Divisibility
There are several equivalent ways of stating the above definition. The most helpful way is “If I attempt to divide the number \(n\) by \(m\) and I get an integer, then \(m\) (evenly) divides \(n\). Otherwise, \(m\) does not divide \(n\).
Putting the above definition another, more verbal, way: “\(m\) divides \(n\) if and only if \(n\) can be written as a product of \(m\) and some other integer.”
Testing for Divisibility Tricks
Each of the boxes below explain a trick for determining whether a number \(n\) is divisible by the given number.
A number \(n\) is divisible by \(2\) if the last digit (i.e. the 1’s digit) of \(n\) is divisible by \(2\).
If \(n=12436\), \(n\) is divisible by \(2\) because the 1’s digit is \(6\) which is clearly divisible by \(2\).
Because integers with more than one digit can be written as a sum of some multiple of \(10\) plus a number less than \(10\). Since \(2\vert 10\), \(2\) divides any multiple of \(10\), so we only need to check that \(2\) divides the 1’s digit.
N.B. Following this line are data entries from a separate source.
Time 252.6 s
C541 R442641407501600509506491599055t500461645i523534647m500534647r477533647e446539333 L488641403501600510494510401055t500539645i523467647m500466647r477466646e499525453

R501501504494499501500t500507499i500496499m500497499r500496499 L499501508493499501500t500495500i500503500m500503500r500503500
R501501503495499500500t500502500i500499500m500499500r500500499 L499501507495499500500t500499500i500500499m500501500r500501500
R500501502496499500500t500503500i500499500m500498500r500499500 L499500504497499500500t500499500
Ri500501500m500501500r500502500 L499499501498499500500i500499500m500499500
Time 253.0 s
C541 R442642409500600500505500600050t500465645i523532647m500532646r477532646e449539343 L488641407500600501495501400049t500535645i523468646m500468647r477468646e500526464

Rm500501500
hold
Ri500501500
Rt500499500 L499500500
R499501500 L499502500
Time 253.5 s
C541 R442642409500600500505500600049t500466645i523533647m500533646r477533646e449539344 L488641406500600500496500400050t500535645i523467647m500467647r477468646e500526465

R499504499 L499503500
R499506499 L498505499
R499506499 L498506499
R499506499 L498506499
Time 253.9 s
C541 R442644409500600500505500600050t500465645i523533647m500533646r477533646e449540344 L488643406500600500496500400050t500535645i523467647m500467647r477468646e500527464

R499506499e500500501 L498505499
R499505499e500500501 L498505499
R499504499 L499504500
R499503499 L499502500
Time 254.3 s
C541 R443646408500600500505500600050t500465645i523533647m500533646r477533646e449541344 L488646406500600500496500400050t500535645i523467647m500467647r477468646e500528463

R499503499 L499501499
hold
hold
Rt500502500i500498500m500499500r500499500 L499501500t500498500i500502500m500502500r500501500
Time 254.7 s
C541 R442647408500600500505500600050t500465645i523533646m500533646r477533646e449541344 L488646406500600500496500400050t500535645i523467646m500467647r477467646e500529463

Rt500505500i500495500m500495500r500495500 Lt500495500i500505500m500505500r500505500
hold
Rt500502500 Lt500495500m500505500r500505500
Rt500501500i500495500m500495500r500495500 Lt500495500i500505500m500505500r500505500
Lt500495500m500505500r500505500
To see this reasoning through example, let \(n=1378\). Notice that \(n=1378=1370+8\). Notice also that \(2\vert 1370\) (because \(1370\) is a multiple of \(10\) and \(2\vert 10\)), and \(2\vert 8\). Since each of these two added numbers is divisible by 2, so is the sum; i.e. so is \(n\).
A number \(n\) is divisible by \(3\) if the sum of the digits of \(n\) is divisible by \(3\).
Note that if even after adding the digits the number is still too big, you can repeat the addition process until you have a number that is easy to test for divisibility by 3.
Let \(n=5754\). Then since the sum of the digits of \(n\) is \(21\), and \(21\) is divisible by \(3\), \(n\) is also divisible by \(3\).
(See Modular Arithmetic lesson before reading this)
Note that \(10\cong 1 (mod\ 3)\). So, powers of \(10\) such as \(10,100,1000,\)etc. all have remainder \(1\) when divided by \(3\).
So, if you have an integer with decimal representation \(n=a_ka_{k-1}a_{k-2}\dots a_3a_2a_1a_0\) (i.e. the 1’s digit is \(a_0\) the 10’s digit is \(a_1\) etc.\) notice that
$$a_k\cdot 10^k+a_{k-1}\cdot 10^{k-1}+\dots+a_2\cdot 100+a_1\cdot 10+a_0\equiv a_k+a_{k-1}+a_{k-2}+\dots+a_2+a_1+a_0\ (mod\ 3).$$
Therefore, our number \(n\) is divisible by \(3\) if and only if the sum of our digits \(a_k+a_{k-1}+a_{k-2}+\dots+a_2+a_1+a_0\equiv 0\ (mod\ 3)\), i.e. divisible by 3.
Illustrative example: let \(n=6123\). Then
$$\begin{align} 6123&=6\cdot 1000+1\cdot 100+2\cdot 10+3\\ & \equiv 6\cdot 1\ (mod\ 3)+ 1\cdot 1\ (mod\ 3)+2\cdot 1\ (mod\ 3)+3\cdot 1\ (mod\ 3) &\equiv 6+1+2+3\ (mod 3)\\ &= 12\ (mod\ 3)\\& \equiv 0\ (mod 3)\end{align}$$
Thus, \(6123\equiv 0 (mod\ 3)\) which implies, by definition of congruence, that \(6123\) is divisible by \(3\).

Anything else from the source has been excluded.